Department of Orthopaedic Surgery, Tenri City Hospital, Tenri-city, Nara, Japan.
Arch Orthop Trauma Surg. 2010 Jul;130(7):847-52. doi: 10.1007/s00402-009-0965-y. Epub 2009 Sep 12.
Complaints of shoulder pain are very frequent in clinical practice. To relieve this type of pain, intra-subacromial bursa (SAB) injection therapy is commonly employed. Injection procedures include blind and ultrasound-guided injection. In clinical practice, blind injection is routinely performed. However, the SAB is a very thin tissue. Poor response to blind injection may be due to a misplaced injection. It is assumed that ultrasound-guided injections are more effective than blind injections. The purpose of this study was to compare pain-alleviating effects between ultrasound-guided injection and blind injection with lidocaine alone.

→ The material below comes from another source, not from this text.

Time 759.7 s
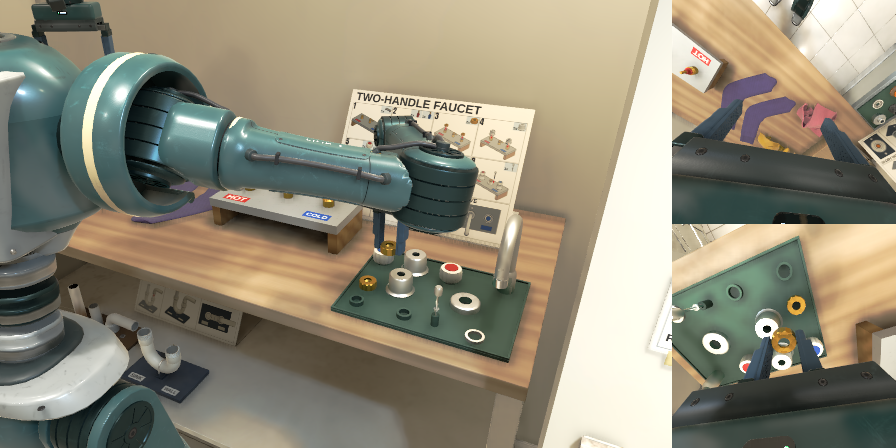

The subjects were 16 patients (20 shoulders) in whom pain was possibly derived from inflammation of the SAB. Initially, ultrasound-guided injection was performed with 2 ml of 1% lidocaine. After 1 week, blind injection was conducted in the same patient. They subjectively expressed the grade of pain at each time point (before and 1, 5, 10, 15, 20, 25, and 30 min after injection) as pain scores. We calculated the amelioration rate by dividing differences between the scores at each time point and before injection by the pre-injection score.
Pain scores of ultrasound-guided injection were lower than blind injection. Ultrasound-guided injection achieved higher mean amelioration rates compared to blind injection, showing significant differences at all time points (P < 0.01).
Ultrasound-guided technique achieved higher effectiveness compared to blind technique.
肩部疼痛在临床实践中非常常见。为了缓解这种类型的疼痛,通常采用肩峰下囊(SAB)内注射疗法。注射程序包括盲法和超声引导注射。在临床实践中,常规进行盲法注射。然而,SAB 是一种非常薄的组织。盲法注射效果不佳可能是由于注射位置不当。据假设,超声引导注射比单纯利多卡因盲法注射更有效。本研究旨在比较超声引导注射和利多卡因单纯盲法注射的镇痛效果。
研究对象为 16 名(20 个肩部)可能因 SAB 炎症引起疼痛的患者。最初,在超声引导下用 2 ml 1%利多卡因进行注射。1 周后,在同一名患者中进行盲法注射。他们在每个时间点(注射前和注射后 1、5、10、15、20、25 和 30 分钟)主观表达疼痛程度(疼痛评分)。我们通过将每个时间点的评分与注射前的评分相减,再除以注射前的评分,计算出缓解率。
超声引导注射的疼痛评分低于盲法注射。与盲法注射相比,超声引导注射的平均缓解率更高,在所有时间点均显示出显著差异(P < 0.01)。
与盲法技术相比,超声引导技术的效果更高。